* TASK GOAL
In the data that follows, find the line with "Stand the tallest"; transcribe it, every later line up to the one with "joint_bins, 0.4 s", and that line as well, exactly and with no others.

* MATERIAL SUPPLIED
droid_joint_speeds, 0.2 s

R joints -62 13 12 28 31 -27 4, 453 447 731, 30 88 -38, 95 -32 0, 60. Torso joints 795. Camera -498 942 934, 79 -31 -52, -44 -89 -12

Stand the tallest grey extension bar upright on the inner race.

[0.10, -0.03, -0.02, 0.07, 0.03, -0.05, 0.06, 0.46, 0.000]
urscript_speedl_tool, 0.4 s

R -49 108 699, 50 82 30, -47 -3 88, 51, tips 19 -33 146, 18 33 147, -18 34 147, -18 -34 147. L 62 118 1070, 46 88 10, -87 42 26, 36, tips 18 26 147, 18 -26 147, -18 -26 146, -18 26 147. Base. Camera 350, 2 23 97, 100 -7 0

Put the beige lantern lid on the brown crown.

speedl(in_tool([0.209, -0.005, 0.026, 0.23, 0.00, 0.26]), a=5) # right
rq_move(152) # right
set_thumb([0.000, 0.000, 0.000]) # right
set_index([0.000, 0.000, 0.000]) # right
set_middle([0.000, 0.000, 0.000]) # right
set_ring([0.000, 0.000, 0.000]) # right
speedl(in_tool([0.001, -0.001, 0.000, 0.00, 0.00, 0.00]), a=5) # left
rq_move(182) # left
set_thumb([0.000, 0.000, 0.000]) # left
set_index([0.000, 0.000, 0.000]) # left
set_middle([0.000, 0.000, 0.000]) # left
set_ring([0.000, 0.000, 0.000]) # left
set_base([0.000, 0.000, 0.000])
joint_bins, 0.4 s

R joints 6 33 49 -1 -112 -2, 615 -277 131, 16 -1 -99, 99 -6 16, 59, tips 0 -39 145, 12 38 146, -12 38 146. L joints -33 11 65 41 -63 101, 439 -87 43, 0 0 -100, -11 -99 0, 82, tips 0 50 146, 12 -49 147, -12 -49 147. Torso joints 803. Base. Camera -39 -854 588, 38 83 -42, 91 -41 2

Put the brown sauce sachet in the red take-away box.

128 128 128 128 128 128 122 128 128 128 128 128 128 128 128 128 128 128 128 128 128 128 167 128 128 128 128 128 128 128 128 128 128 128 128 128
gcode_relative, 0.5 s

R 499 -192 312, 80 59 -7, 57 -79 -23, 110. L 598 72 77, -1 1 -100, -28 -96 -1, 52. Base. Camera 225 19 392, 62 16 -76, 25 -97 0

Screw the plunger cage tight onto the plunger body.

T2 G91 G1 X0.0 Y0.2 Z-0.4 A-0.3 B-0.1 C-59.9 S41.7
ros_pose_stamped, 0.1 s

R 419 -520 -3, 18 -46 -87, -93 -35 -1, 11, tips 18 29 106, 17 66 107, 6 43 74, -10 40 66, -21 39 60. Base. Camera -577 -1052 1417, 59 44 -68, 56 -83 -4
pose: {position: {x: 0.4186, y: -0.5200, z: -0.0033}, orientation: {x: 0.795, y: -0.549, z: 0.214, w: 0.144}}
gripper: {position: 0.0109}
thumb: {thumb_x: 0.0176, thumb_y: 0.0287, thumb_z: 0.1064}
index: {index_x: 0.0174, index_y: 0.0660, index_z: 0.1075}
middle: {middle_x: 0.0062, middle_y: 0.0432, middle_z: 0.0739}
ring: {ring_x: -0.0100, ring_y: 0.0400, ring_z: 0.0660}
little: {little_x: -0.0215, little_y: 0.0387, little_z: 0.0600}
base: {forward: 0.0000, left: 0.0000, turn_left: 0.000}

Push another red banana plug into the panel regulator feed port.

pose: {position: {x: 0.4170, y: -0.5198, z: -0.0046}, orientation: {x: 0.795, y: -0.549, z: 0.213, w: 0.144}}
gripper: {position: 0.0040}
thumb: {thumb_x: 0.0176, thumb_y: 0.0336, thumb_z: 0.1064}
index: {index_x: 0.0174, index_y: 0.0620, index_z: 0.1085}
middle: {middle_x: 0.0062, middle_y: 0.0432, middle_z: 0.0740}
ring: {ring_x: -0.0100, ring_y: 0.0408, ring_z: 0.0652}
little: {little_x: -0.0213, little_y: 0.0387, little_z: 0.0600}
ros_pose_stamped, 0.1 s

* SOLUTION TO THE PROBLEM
Stand the tallest grey extension bar upright on the inner race.

[0.10, -0.03, -0.02, 0.07, 0.03, -0.05, 0.06, 0.46, 0.000]
urscript_speedl_tool, 0.4 s

R -49 108 699, 50 82 30, -47 -3 88, 51, tips 19 -33 146, 18 33 147, -18 34 147, -18 -34 147. L 62 118 1070, 46 88 10, -87 42 26, 36, tips 18 26 147, 18 -26 147, -18 -26 146, -18 26 147. Base. Camera 350, 2 23 97, 100 -7 0

Put the beige lantern lid on the brown crown.

speedl(in_tool([0.209, -0.005, 0.026, 0.23, 0.00, 0.26]), a=5) # right
rq_move(152) # right
set_thumb([0.000, 0.000, 0.000]) # right
set_index([0.000, 0.000, 0.000]) # right
set_middle([0.000, 0.000, 0.000]) # right
set_ring([0.000, 0.000, 0.000]) # right
speedl(in_tool([0.001, -0.001, 0.000, 0.00, 0.00, 0.00]), a=5) # left
rq_move(182) # left
set_thumb([0.000, 0.000, 0.000]) # left
set_index([0.000, 0.000, 0.000]) # left
set_middle([0.000, 0.000, 0.000]) # left
set_ring([0.000, 0.000, 0.000]) # left
set_base([0.000, 0.000, 0.000])
joint_bins, 0.4 s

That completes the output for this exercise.